3.       Amount and Substantiality of the Portion Used.: The third factor concerns “the amount and substantiality of the portion used in relation to the copyrighted work as a whole.” 17 U.S.C. § 107(3). This factor considers “the quantitative amount and the qualitative value of the original work used in relation to the justification for that use.” Dr. Seuss, 983 F.3d at 456; see also Campbell, 510 U.S. at 586-88 (explaining importance of quantity of materials used, as well as their quality and importance). “This factor weighs against fair use if the infringer published ‘the heart’ of an ‘individual copyrighted picture’ without justification.” McGucken, 42 F.4d at 1162 (quoting Monge, 688 F.3d at 1178); see Tresóna, 953 F.3d at 651 (noting that although “qualitatively significant” portion of original work was used, because of transformative nature of new material, this factor “did not weigh against fair use”); Seltzer, 725 F.3d at 1178-79 (addressing when original works are copied in full because they are “not meaningfully divisible”); Bleem, 214 F.3d at 1028 (noting that fair use finding is not likely when there is high degree of copying and “essence” of copyrighted work and copy are similar).

4.       The Market Effect. The fourth factor concerns the “effect of the use upon the potential market for or the value of the copyrighted work.” 17 U.S.C. § 107(4). This factor includes (1) the “extent of the market harm caused by the particular actions of the alleged infringer,” and (2) “whether unrestricted and widespread conduct of the sort engaged in by the defendant would result in a substantially adverse impact on the potential market for the original” and the “market for the derivative works.” Campbell, 510 U.S. at 590-91 (citations omitted).

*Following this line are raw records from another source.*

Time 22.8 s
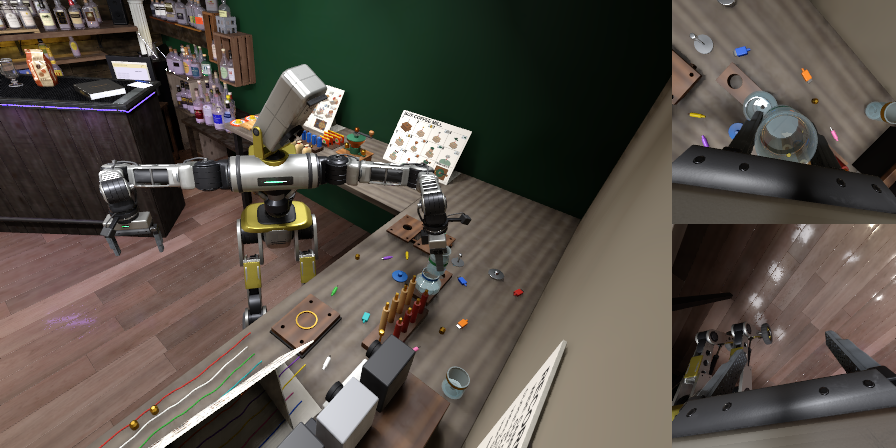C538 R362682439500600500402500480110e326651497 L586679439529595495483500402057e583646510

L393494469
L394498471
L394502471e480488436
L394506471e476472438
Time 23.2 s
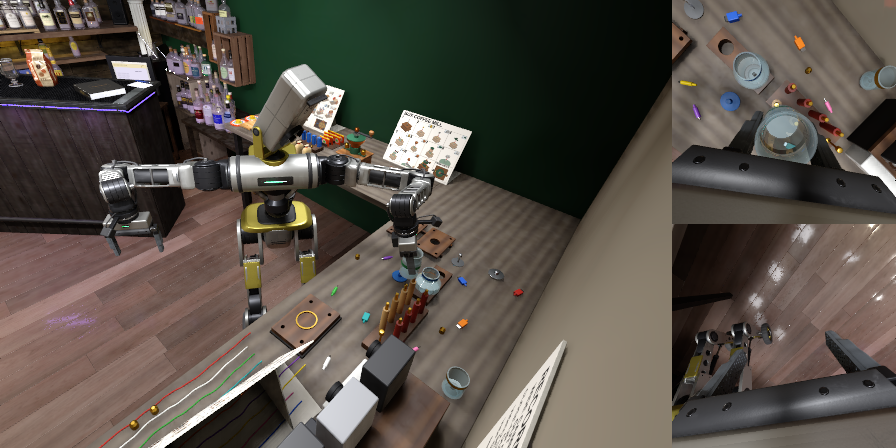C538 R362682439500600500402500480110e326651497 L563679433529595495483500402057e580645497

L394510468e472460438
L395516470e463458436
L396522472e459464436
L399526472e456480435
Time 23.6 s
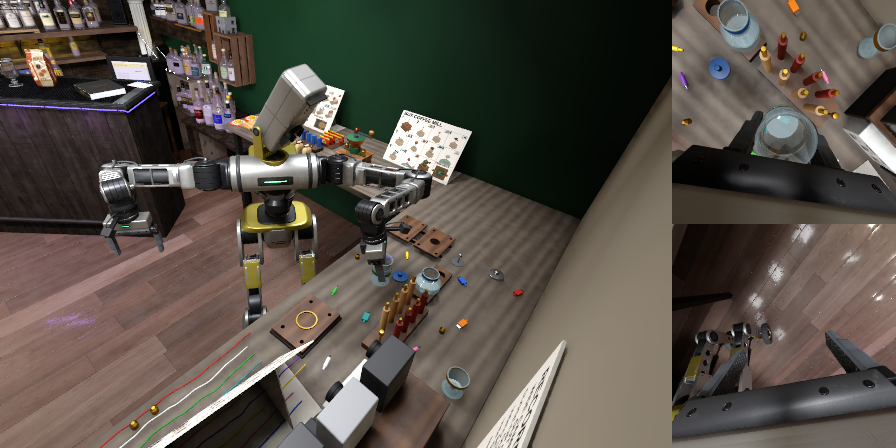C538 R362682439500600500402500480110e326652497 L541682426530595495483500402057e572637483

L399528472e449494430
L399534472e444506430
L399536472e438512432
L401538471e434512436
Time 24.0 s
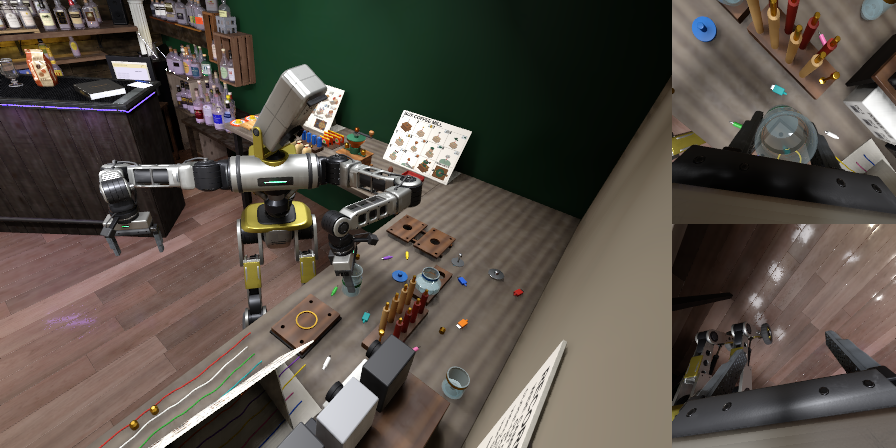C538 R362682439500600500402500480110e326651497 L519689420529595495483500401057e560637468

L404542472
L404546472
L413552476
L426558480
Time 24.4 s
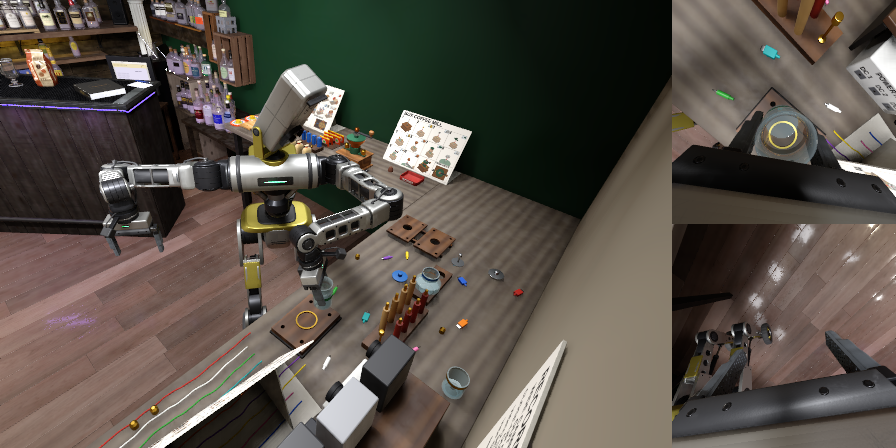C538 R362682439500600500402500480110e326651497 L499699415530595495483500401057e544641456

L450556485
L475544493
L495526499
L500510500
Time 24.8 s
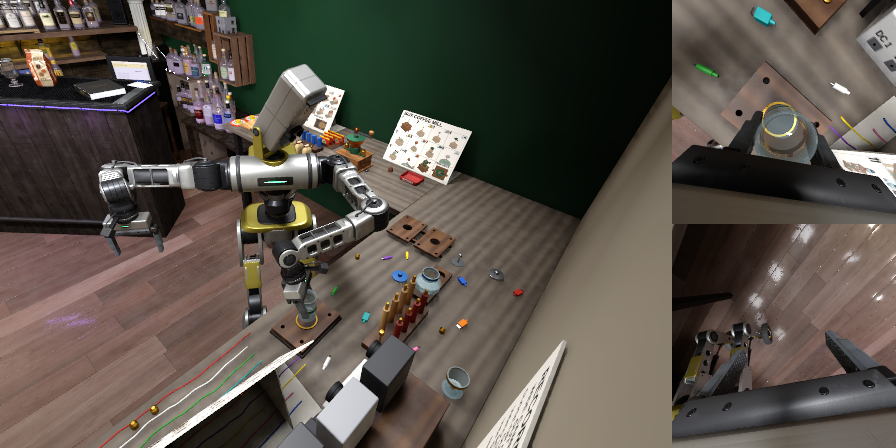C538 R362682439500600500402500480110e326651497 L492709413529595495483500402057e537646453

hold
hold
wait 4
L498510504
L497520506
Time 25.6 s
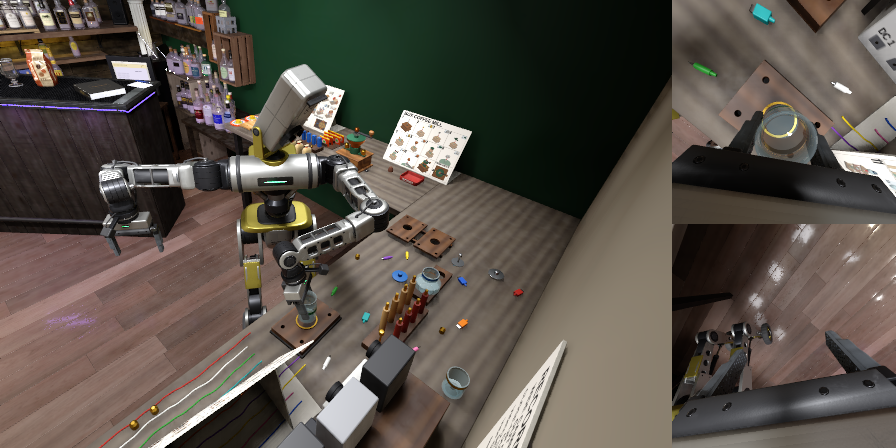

The effectof the defendant’sinfringing work on the marketfor,orvalueof, the plaintiff’s copyrighted workis the mostimportantfairusefactor. Harper & Row, 471 U.S. at 566; SOFA Ent., Inc., 709 F.3d at 1280 (explaining that this factor favors finding of fair use when use “advances [the alleged infringers’] own original creation without any reasonable threat to [the original author’s] business model”); Monge, 688 F.3d at 1181 (emphasizing that potential market exists independent of the copyright owner’s present intent not to publish copyrighted work); Bleem, 214 F.3d at 1026-27 (noting that the market effect “factor may be the most important, [but] all factors must be considered, and the commercial nature of the copies is just one element”; use for comparative advertising can support first fair use factor but negate fourth fair use factor); Dr. Seuss, 109 F.3d at 1403 (balancing public benefit that will result from the defendant’s use against personal gain the copyright owner will receive if use is denied); Triad Sys. Corp., 64 F.3d at 1336-37 (noting that when defendant’s work competes in same market it is less likely fair use).

5.       Additional Factors: See Campbell, 510 U.S. at 585 n.18 (considering the defendant’s state of mind and explaining that permission is not necessary if use is fair); Harper & Row, 471 U.S. at 562 (explaining that the propriety of the defendant’s conduct is relevant to the character of the use because fair use presupposes good faith and fair dealing) (quotation marks and citation omitted); Fisher v. Dees, 794 F.2d 432, 437 (9th Cir. 1986) (“courts may weigh ‘the propriety of the defendant’s conduct’ in the equitable balance of a fair use determination” (citation omitted)).